Reporters Race to Cover a Community Walk to Raise Awareness for Neglected Disease
It’s a barely kept secret in newsrooms that reporters everywhere dread “the walks.”
The walks for peace.
The art walks.
This Saturday, five great reporters from California news outlets are legitimately excited about a walk: the Walk for Valley Fever Awareness.
A few months ago at the Association of Health Care Journalists conference in Atlanta, Center for Health Journalism Digital’s editor Michelle Levander and I met with a group of reporters to talk about possible collaborations across outlets that would tackle a large community health problem. Over time, the conversation grew and a core team was formed: Yesenia Amaro from the Merced Sun-Star, Joe Goldeen from the Stockton Record, Rebecca Plevin from Vida en el Valle in Fresno, Kellie Schmitt from the Bakersfield Californian, and Tracy Wood from Voice of OC. We talked about environmental threats, food quality, public safety and a host of other issues.
The topic they chose was Valley Fever, also known by its more technical name, coccidioidomycosis or “cocci.” Once the cocci fungus takes root in your system, you are stuck with it. Each individual reacts differently to a cocci infection. It can cause no symptoms. It can cause very mild breathing problems and a fever – hence the name – that go away without much incident. It can wreck your health and, after you recover, wreck it once again.
It also can kill.
Everywhere you turn in Central California, you meet someone with a Valley Fever story. I just talked with another media outlet this week who related two Valley Fever stories, including a whole family who had been hit with it. Newspapers write about it on occasion. Golf tournaments are held to raise money for research. The reason Bakersfield is having an “awareness” walk is not because people in Bakersfield don’t know about Valley Fever, it’s because they’ve heard about it so often that it has become background noise.
Our goal is to dig deep into the trends, the costs, the science, the funding and the policy responses to Valley Fever. We want to identify the hurdles that have allowed Valley Fever to continue harming and killing for more than a century without effective treatments or preventative measures, while other diseases have been curtailed and eradicated.

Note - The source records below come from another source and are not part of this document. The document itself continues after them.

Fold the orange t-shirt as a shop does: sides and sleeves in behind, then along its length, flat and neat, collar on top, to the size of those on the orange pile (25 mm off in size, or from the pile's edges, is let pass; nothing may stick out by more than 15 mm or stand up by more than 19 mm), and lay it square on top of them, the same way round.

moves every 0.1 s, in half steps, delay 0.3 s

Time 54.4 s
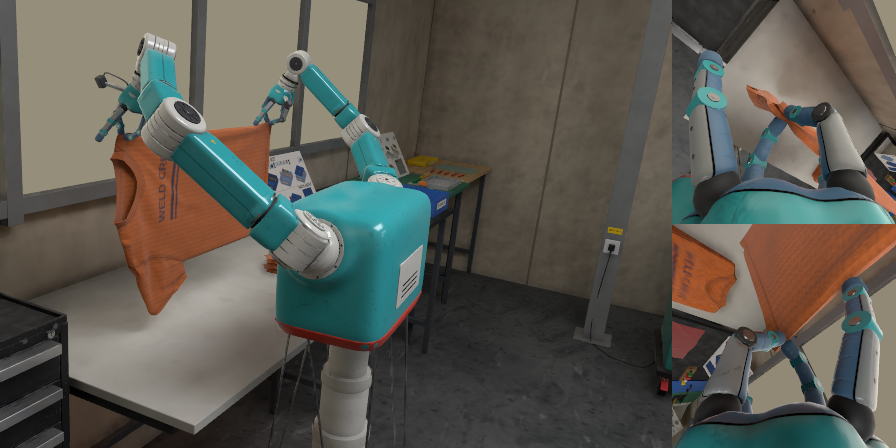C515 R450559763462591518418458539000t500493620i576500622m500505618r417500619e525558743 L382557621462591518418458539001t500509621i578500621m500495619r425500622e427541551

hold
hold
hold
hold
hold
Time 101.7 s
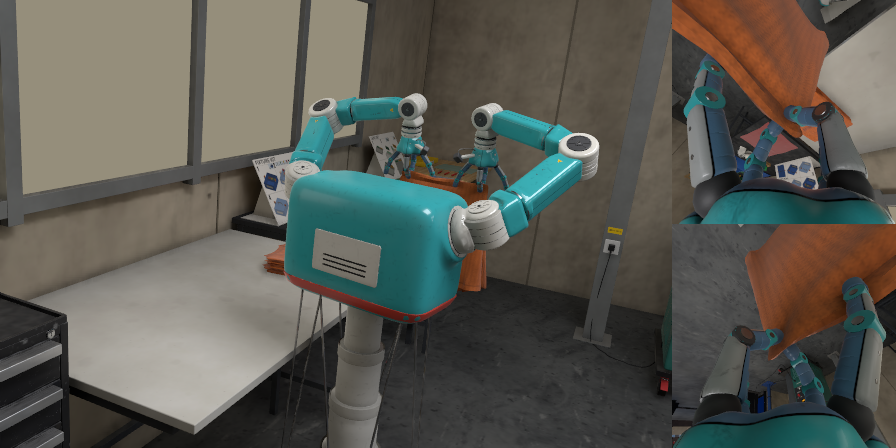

The project results from a new venture – the Reporting On Health collaborative – an initiative of the Health Journalism Fellowships at the University of Southern California’s Annenberg School for Communication and Journalism. It is made possible through the support of The California Endowment.
I’ll tell you more about it in the weeks to come. But this weekend, Plevin will be in Bakersfield working with Louis Amestoy, the Californian’s multimedia expert, to capture the stories of people affected by the disease. We’ll be sharing those with you, too.